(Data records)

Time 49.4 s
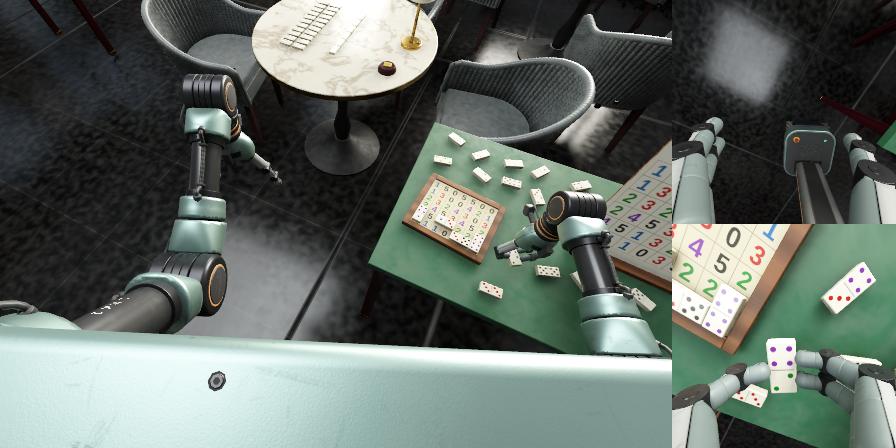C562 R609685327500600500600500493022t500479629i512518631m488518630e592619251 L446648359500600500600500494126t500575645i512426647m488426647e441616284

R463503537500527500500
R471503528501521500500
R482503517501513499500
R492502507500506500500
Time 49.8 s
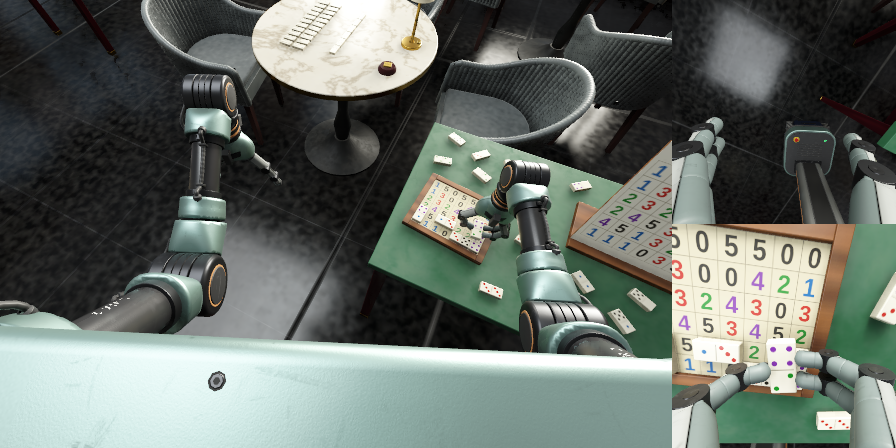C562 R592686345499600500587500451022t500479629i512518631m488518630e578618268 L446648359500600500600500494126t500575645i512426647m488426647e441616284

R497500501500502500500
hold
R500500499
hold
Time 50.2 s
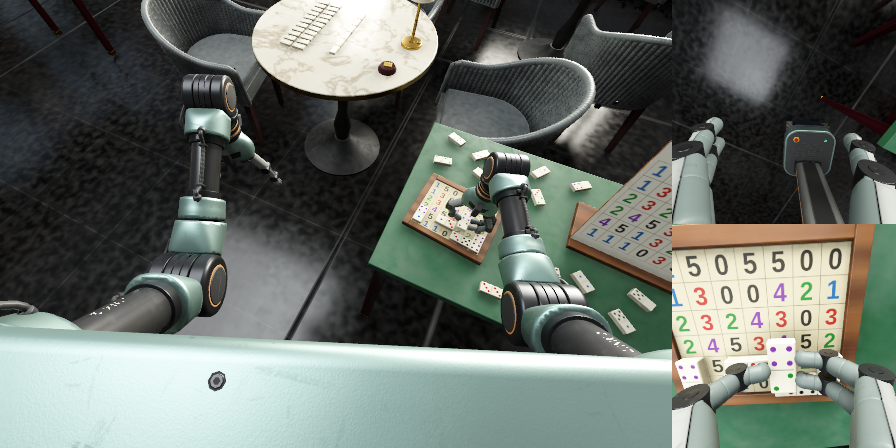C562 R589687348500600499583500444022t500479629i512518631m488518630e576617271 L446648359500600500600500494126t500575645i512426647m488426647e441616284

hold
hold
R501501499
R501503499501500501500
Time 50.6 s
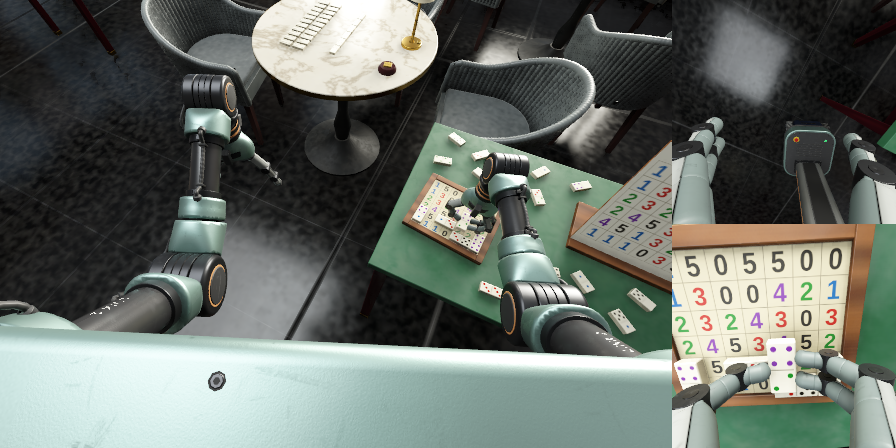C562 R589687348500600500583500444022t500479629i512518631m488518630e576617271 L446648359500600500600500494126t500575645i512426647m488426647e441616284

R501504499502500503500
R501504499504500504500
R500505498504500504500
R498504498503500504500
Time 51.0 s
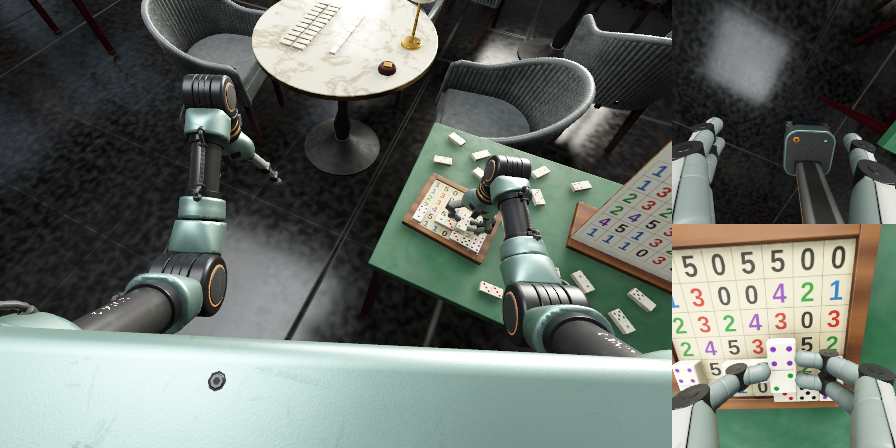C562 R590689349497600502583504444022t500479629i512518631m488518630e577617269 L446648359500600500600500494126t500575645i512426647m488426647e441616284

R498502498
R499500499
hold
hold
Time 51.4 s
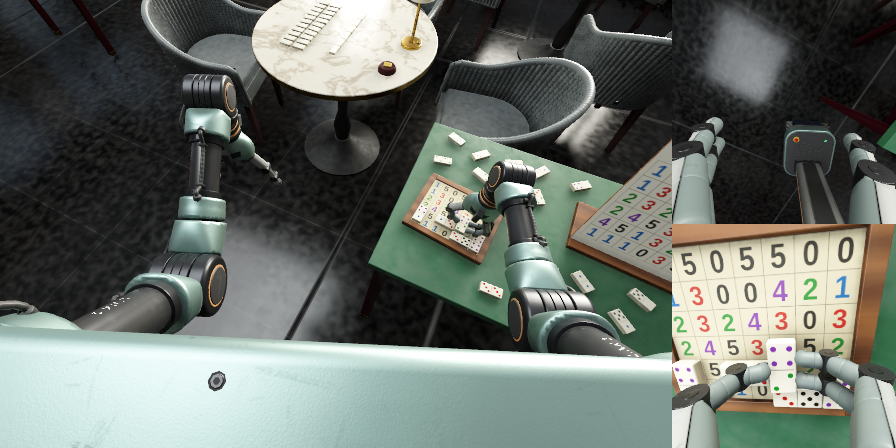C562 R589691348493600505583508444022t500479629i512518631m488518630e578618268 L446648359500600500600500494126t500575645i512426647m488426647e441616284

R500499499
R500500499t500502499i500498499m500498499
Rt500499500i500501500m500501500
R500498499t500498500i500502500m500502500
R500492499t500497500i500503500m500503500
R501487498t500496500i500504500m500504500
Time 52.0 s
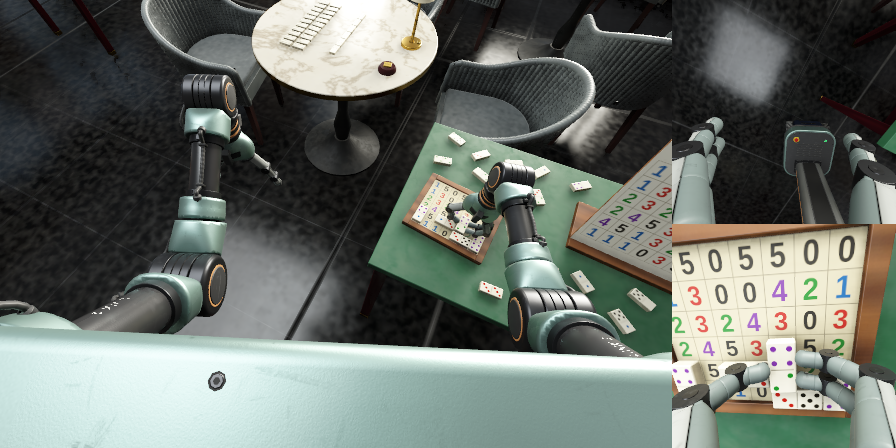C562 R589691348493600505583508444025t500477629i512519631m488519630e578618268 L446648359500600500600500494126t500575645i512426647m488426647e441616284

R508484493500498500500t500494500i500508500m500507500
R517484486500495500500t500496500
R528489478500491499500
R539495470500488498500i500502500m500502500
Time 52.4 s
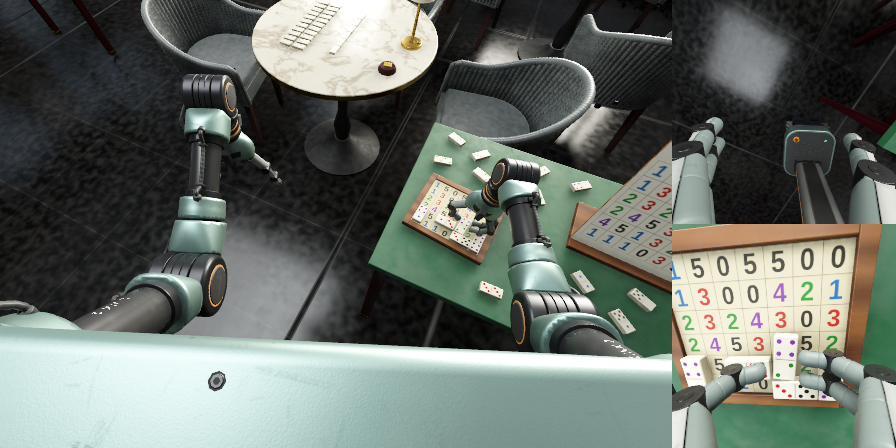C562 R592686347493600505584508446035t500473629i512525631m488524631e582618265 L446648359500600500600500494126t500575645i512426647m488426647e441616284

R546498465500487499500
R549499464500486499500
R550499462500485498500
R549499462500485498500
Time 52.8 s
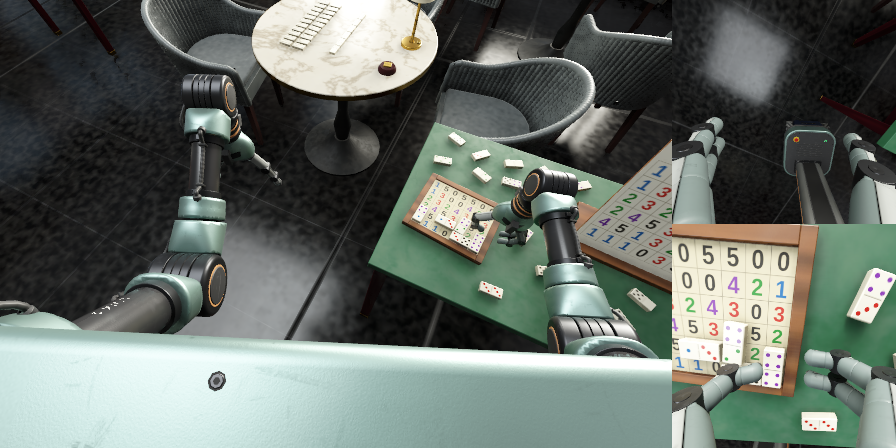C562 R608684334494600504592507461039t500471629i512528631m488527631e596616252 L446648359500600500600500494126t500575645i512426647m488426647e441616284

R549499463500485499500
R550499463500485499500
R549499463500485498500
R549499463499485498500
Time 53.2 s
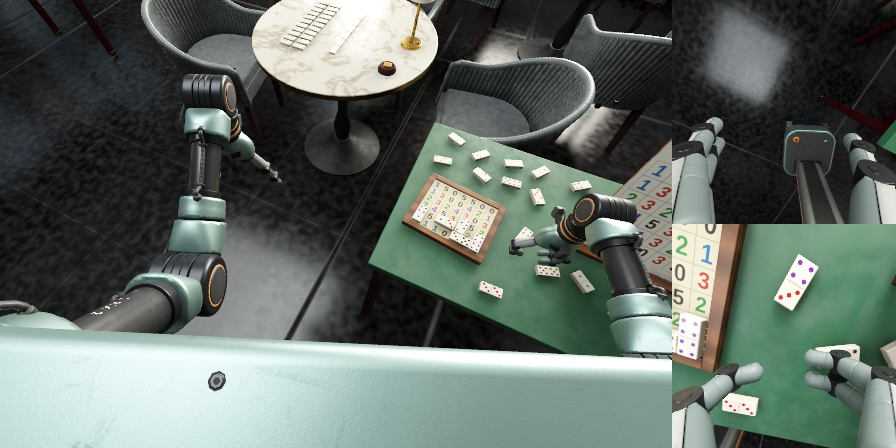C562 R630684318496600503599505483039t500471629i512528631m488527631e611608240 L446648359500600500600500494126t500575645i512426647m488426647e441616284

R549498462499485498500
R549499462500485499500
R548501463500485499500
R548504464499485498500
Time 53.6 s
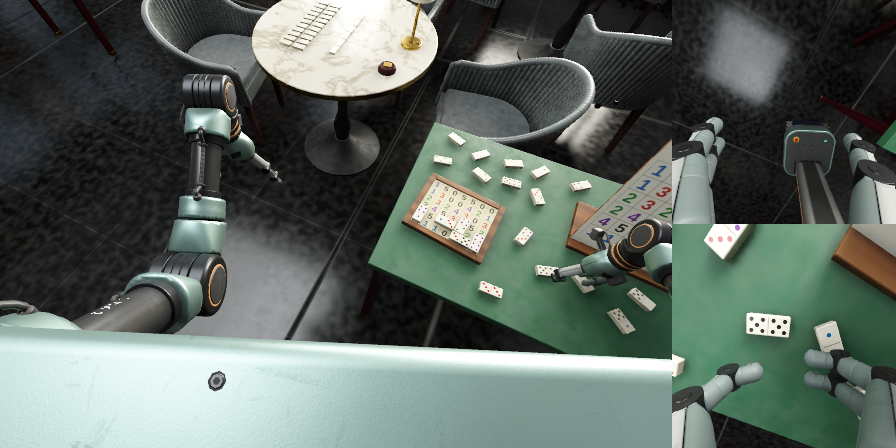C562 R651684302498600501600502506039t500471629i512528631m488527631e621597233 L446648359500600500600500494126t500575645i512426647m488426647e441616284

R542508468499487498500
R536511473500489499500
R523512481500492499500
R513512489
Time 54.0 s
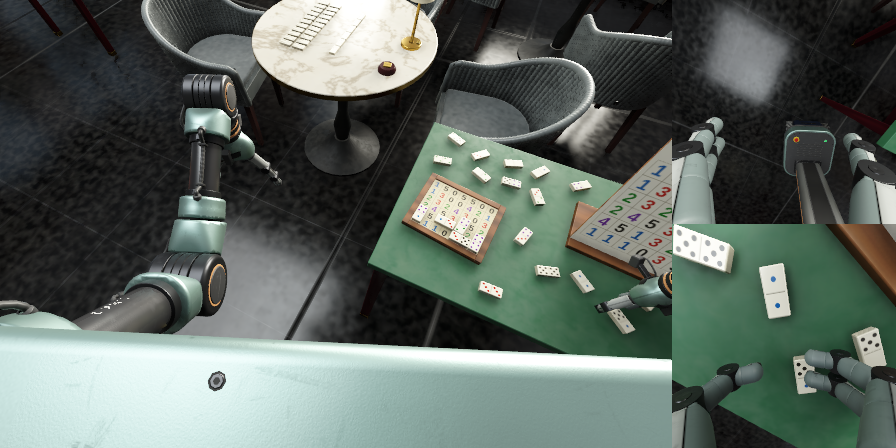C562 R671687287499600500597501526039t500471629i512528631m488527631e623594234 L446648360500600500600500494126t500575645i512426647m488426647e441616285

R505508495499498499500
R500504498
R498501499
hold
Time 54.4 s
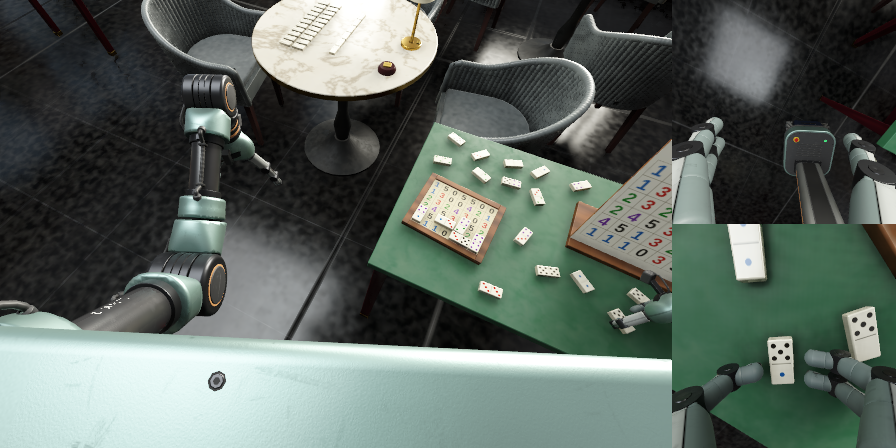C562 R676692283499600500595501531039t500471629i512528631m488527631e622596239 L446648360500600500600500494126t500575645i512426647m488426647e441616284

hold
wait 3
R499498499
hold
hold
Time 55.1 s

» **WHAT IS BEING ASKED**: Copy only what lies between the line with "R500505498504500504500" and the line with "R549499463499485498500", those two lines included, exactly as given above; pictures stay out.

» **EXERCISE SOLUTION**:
R500505498504500504500
R498504498503500504500
Time 51.0 s
C562 R590689349497600502583504444022t500479629i512518631m488518630e577617269 L446648359500600500600500494126t500575645i512426647m488426647e441616284

R498502498
R499500499
hold
hold
Time 51.4 s
C562 R589691348493600505583508444022t500479629i512518631m488518630e578618268 L446648359500600500600500494126t500575645i512426647m488426647e441616284

R500499499
R500500499t500502499i500498499m500498499
Rt500499500i500501500m500501500
R500498499t500498500i500502500m500502500
R500492499t500497500i500503500m500503500
R501487498t500496500i500504500m500504500
Time 52.0 s
C562 R589691348493600505583508444025t500477629i512519631m488519630e578618268 L446648359500600500600500494126t500575645i512426647m488426647e441616284

R508484493500498500500t500494500i500508500m500507500
R517484486500495500500t500496500
R528489478500491499500
R539495470500488498500i500502500m500502500
Time 52.4 s
C562 R592686347493600505584508446035t500473629i512525631m488524631e582618265 L446648359500600500600500494126t500575645i512426647m488426647e441616284

R546498465500487499500
R549499464500486499500
R550499462500485498500
R549499462500485498500
Time 52.8 s
C562 R608684334494600504592507461039t500471629i512528631m488527631e596616252 L446648359500600500600500494126t500575645i512426647m488426647e441616284

R549499463500485499500
R550499463500485499500
R549499463500485498500
R549499463499485498500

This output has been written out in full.